The claim recites a genus of antibodies that bind to PCSK9 at the recited residue sites, thereby preventing PCSK9 from interfering with LDL-C removal from the blood.
The specification, common to both patents, discloses “85 antibodies that blocked interaction between the PCSK9 . . . and the LDLR [at] greater than 90%,” It also discloses the three-dimensional structures, obtained via x-ray crystallography, of two antibodies known to bind to residues recited in the claims—21B12 (Repatha) and 31H4.
Appellant/Defendant Sanofi markets an antibody named Praluent® alirocumab. Appellee/Patentee sued Sanofi for patent infringement. Sanofi replied, inter alia, that the claims did not comply with the written description and enablement requirements.
In a jury trial, the judge excluded from the evidentiary record all post-priority-date information that Sanofi proffered to show that the written description and enablement requirements were not met. Specifically, Sanofi’s proffered evidence that included its own later-developed Praluent product that was developed after the priority date of Amgen’s patents.
Ultimately, the jury issued a verdict that the patents were valid and infringed.
The CAFC reversed the trial judge’s exclusionary ruling and vacated the jury’s verdict. It first set forth the legal background, specifically, that a patentee must convey in its disclosure that it “had possession of the claimed subject matter as of the filing date” and that to provide this “precise definition” for a claim to a genus, a patentee must disclose “a representative number of species falling within the scope of the genus or structural features common to the members of the genus so that one of skill in the art can ‘visualize or recognize’ the members of the genus.” (Emphasis added).
Here, Sanofi’s evidence regarding Praluent was relevant to the material issue of whether the two patents disclosed a representative number of species within the claimed genus. The CAFC therefore held that the trial judge erred in excluding Sanofi’s evidence and ordered a new trial on written description. It also ordered a new trial on enablement for the same reasons.

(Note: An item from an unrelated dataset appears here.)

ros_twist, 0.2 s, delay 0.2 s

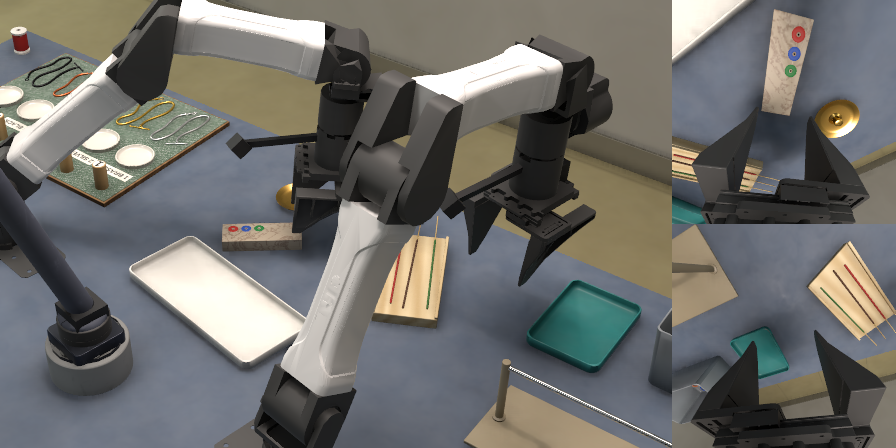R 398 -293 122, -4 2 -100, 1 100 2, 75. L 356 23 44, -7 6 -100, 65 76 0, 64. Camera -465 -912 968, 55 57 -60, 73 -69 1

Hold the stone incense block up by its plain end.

The CAFC summarized the legal basis for its holding: evidence that explains the state of the art after the priority date is not relevant to written description. On the other hand, where a patent claims a genus, it must disclose “a representative number of species falling within the scope of the genus or structural features common to the members of the genus so that one of skill in the art can ‘visualize or recognize’ the members of the genus.” Accordingly, evidence showing that a claimed genus does not disclose a representative number of species may include evidence of species that fall within the claimed genus but are not disclosed by the patent, and evidence of such species is likely to postdate the priority date.
Take Away
The lesson is that the purpose for which post-priority date evidence is proffered determines whether it is admissible.